I want to figure out what spinfor() is doing
it seems spin() would stop spinfor( waitForCompletion=false )
and spinfor( waitForCompletion=true ) will give a stop() command to motor when Timeout expires, even though spin() changed the speed of motor before Timeout expires.
thx!
spinFor asks the motor to goto a given position. It then monitors status from the motor waiting for the motor to indicate that it has reached that position. If you were to send spin from a different task to the same motor, it will never reach the commanded position (the motor will cancel the goto command) so spinFor will probably just timeout as the motor status will never be set.
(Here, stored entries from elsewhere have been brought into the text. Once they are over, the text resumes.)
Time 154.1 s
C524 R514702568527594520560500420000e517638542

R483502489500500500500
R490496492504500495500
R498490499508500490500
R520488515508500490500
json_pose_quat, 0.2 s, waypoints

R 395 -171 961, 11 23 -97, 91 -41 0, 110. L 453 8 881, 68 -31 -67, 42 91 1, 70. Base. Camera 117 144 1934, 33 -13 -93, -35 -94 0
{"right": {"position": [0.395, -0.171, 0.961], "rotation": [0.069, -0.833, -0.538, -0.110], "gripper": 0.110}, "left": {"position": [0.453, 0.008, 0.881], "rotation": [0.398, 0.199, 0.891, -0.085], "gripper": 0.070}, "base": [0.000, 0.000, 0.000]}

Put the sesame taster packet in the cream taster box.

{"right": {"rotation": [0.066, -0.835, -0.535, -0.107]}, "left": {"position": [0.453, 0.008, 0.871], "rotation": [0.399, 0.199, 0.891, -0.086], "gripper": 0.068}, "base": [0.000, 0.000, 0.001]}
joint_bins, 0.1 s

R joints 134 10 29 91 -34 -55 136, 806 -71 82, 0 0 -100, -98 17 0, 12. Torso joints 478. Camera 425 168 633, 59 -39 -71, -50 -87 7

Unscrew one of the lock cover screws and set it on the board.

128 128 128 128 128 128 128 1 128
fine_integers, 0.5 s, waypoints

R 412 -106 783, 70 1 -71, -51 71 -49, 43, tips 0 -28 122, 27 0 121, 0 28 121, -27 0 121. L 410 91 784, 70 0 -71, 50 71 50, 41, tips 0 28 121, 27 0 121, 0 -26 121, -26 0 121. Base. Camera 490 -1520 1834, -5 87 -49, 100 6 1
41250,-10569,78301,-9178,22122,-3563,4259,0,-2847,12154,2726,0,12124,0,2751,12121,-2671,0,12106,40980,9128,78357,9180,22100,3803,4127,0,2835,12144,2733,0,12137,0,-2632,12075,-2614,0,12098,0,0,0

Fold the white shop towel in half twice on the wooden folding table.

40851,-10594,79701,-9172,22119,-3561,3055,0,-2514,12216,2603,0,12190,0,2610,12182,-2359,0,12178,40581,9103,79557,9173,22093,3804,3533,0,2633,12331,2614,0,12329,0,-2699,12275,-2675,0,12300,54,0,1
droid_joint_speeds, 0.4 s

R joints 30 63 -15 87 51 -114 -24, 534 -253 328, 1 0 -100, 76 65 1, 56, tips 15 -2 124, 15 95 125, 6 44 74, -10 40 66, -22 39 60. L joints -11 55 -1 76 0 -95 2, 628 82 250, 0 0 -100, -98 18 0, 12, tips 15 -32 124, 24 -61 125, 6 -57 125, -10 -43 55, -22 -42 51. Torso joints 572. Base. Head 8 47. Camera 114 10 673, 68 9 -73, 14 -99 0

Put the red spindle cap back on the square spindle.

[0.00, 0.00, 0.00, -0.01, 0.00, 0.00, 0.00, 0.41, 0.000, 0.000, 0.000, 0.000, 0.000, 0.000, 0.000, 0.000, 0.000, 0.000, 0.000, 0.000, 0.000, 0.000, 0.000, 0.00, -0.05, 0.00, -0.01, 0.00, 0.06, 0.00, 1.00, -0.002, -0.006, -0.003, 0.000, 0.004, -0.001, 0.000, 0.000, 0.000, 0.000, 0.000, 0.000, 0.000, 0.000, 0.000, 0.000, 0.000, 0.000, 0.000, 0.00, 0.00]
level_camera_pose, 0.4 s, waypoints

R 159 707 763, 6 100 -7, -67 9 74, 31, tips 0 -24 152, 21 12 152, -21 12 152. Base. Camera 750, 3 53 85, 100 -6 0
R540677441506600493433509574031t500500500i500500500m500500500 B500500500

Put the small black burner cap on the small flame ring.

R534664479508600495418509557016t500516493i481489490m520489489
yes, spinFor( waitForCompletion=true ) will probably just timeout if spin() is sent from a different task ,but before that , spinFor seems to give a stop() command to the motor。
in short , I want to spinFor( waitForCompletion=false ) has also a timeout setting。
motor::setTimeout () only works for spinFor( waitForCompletion=true )。
I think you will need to remember the time when you issued the spinFor(waitForCompletion=false) command yourself, and then regularly check current time and when desired time expires, send the stop command yourself.
In general, I would avoid trying to control same motor from different threads. You can control one or more motors from one thread and another set of motors from another. Then each thread deals with timeout conditions for the motors that it is responsible for.
Or you can use only non-blocking motor commands and do everything from a single main thread.
I thought that vexos only sends motors position and velocity targets and does all timeouts in software on the brain. Is it true? Can you query from user code what targets motor has at any given time? @jpearman
I want to achieve this: in autonomous, main thread aks the motor to spin to a given postion at background with a timeout setting, which means that is the motor stalls, it will stop itself when timeout occurs. then main thread does something else。 after some time, main thread may ask the motor to spin to another position or just simply spin, ect 。 @weilin
I guess, you can do that, but I would do the timing myself in the user code of the main thread and issue motor stop or brake commands. You can try to query motor state when possible, but this way you have the full control and don’t have to guess if motor was disconnected, stalled, or timed out.